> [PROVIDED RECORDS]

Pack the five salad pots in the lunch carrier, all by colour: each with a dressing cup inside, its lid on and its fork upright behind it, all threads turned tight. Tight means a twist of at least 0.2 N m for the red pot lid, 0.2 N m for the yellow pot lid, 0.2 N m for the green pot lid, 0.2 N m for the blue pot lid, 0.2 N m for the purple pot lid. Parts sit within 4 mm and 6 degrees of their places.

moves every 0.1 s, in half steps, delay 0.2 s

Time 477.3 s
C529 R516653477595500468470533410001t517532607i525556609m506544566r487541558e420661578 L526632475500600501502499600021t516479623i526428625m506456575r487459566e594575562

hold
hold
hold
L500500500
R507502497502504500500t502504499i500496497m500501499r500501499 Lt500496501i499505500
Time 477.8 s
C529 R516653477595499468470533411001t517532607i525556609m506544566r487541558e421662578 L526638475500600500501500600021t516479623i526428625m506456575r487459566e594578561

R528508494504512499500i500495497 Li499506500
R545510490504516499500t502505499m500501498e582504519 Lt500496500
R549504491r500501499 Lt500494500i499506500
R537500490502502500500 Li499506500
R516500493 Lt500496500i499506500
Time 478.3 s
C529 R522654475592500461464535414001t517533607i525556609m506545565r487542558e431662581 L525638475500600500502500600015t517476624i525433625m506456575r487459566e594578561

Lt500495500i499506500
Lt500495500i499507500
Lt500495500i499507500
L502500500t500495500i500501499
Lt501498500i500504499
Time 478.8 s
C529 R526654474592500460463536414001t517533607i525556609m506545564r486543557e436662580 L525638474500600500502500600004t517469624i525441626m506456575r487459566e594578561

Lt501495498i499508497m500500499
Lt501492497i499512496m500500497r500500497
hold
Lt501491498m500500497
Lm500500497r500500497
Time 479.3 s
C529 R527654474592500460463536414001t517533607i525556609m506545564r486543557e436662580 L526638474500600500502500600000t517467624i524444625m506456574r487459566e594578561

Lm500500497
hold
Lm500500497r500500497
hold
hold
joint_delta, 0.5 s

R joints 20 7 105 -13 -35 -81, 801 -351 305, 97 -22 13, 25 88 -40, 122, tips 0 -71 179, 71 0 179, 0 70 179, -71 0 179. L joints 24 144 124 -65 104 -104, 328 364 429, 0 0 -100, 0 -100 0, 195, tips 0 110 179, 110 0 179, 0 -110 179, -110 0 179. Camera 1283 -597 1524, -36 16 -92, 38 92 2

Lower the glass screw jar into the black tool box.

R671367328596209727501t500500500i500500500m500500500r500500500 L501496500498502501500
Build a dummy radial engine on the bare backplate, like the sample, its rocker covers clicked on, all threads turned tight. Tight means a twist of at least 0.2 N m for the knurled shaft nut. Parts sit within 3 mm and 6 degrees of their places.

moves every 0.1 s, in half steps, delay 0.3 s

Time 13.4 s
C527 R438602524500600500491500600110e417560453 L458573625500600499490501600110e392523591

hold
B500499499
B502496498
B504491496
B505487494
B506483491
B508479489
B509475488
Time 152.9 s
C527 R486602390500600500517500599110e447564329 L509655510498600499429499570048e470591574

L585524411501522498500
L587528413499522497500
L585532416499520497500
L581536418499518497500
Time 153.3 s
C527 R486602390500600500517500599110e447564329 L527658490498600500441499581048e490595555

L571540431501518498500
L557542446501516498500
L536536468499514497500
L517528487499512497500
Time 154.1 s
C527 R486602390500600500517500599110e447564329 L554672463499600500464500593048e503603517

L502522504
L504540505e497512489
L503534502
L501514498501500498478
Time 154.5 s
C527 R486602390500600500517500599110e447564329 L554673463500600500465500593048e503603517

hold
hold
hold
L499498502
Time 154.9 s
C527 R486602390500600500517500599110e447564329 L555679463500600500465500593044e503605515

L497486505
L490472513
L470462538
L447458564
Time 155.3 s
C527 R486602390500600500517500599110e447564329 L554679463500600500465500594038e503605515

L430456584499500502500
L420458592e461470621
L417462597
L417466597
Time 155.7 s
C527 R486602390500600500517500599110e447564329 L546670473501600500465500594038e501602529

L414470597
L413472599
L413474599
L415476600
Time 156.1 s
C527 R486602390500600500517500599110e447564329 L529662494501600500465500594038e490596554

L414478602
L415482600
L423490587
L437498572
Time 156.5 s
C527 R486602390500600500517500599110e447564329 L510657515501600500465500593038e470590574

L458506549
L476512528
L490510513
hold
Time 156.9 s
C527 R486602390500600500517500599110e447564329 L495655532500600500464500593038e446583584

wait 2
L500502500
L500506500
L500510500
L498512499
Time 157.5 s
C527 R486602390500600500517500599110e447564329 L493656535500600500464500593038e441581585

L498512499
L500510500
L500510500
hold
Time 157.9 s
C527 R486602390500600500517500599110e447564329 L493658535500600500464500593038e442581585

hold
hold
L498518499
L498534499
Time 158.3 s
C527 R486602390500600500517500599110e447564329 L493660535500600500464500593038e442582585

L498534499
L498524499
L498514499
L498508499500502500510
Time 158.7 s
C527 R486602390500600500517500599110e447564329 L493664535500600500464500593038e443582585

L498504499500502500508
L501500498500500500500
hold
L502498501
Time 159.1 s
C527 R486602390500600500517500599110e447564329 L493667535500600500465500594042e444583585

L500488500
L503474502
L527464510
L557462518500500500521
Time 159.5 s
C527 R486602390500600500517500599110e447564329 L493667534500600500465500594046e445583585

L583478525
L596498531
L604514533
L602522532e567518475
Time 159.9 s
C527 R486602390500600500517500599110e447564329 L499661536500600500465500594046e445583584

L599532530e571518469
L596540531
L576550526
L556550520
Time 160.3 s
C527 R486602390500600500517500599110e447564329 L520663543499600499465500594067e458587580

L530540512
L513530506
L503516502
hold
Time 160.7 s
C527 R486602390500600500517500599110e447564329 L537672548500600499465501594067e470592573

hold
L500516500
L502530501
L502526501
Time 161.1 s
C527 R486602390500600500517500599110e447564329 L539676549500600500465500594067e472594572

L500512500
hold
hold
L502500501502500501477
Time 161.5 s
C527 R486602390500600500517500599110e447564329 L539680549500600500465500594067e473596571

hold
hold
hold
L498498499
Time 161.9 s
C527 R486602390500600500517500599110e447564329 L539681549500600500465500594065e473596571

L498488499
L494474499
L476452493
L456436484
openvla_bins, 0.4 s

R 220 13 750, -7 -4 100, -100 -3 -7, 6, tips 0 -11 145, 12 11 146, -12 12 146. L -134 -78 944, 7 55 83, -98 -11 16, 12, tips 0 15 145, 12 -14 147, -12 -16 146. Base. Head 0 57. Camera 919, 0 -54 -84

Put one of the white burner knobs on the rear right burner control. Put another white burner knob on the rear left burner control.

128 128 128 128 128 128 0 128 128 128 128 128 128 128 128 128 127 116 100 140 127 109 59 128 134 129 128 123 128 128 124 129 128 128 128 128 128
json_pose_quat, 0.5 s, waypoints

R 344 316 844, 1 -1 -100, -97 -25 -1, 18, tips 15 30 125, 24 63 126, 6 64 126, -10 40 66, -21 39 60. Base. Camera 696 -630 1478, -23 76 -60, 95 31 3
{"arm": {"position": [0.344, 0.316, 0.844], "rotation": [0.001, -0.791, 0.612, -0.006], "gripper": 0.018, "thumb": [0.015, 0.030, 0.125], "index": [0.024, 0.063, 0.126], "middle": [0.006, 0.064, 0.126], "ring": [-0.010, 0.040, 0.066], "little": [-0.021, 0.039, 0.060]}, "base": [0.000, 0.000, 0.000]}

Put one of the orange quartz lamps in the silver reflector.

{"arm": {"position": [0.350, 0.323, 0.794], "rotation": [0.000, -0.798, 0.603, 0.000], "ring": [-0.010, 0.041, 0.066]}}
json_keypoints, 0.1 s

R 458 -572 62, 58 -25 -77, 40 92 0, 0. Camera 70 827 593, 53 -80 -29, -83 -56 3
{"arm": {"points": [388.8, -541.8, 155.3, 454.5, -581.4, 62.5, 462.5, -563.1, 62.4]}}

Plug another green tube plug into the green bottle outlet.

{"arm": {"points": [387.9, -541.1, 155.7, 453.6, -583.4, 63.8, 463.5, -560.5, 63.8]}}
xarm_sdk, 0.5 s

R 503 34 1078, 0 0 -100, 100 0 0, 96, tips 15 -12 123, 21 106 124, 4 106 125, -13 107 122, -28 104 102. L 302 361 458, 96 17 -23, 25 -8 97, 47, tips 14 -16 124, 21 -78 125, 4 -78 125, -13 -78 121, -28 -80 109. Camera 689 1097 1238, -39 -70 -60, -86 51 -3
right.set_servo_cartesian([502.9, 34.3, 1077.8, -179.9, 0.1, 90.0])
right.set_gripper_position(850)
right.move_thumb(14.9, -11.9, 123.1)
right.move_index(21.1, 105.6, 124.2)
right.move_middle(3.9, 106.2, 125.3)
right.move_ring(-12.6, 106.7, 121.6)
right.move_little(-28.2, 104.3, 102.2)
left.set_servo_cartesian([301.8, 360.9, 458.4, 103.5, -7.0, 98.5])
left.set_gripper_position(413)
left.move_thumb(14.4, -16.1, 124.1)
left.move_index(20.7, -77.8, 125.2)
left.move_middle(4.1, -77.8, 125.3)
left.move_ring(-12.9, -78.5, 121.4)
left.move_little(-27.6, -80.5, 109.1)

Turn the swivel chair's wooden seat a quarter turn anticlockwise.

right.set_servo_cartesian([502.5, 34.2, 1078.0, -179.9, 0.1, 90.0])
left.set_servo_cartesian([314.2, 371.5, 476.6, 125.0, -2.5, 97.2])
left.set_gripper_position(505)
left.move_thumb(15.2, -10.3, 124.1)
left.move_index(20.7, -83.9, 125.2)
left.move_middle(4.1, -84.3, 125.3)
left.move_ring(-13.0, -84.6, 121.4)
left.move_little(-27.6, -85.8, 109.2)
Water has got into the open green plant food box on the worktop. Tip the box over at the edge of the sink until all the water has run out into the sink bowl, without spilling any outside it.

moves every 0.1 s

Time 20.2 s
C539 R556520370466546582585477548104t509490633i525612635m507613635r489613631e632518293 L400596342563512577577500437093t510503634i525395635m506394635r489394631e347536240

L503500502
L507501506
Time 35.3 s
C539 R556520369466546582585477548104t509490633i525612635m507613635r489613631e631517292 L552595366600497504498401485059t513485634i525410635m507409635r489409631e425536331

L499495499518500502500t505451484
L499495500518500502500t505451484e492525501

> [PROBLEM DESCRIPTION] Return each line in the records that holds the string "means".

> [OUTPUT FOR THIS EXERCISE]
Pack the five salad pots in the lunch carrier, all by colour: each with a dressing cup inside, its lid on and its fork upright behind it, all threads turned tight. Tight means a twist of at least 0.2 N m for the red pot lid, 0.2 N m for the yellow pot lid, 0.2 N m for the green pot lid, 0.2 N m for the blue pot lid, 0.2 N m for the purple pot lid. Parts sit within 4 mm and 6 degrees of their places.
Build a dummy radial engine on the bare backplate, like the sample, its rocker covers clicked on, all threads turned tight. Tight means a twist of at least 0.2 N m for the knurled shaft nut. Parts sit within 3 mm and 6 degrees of their places.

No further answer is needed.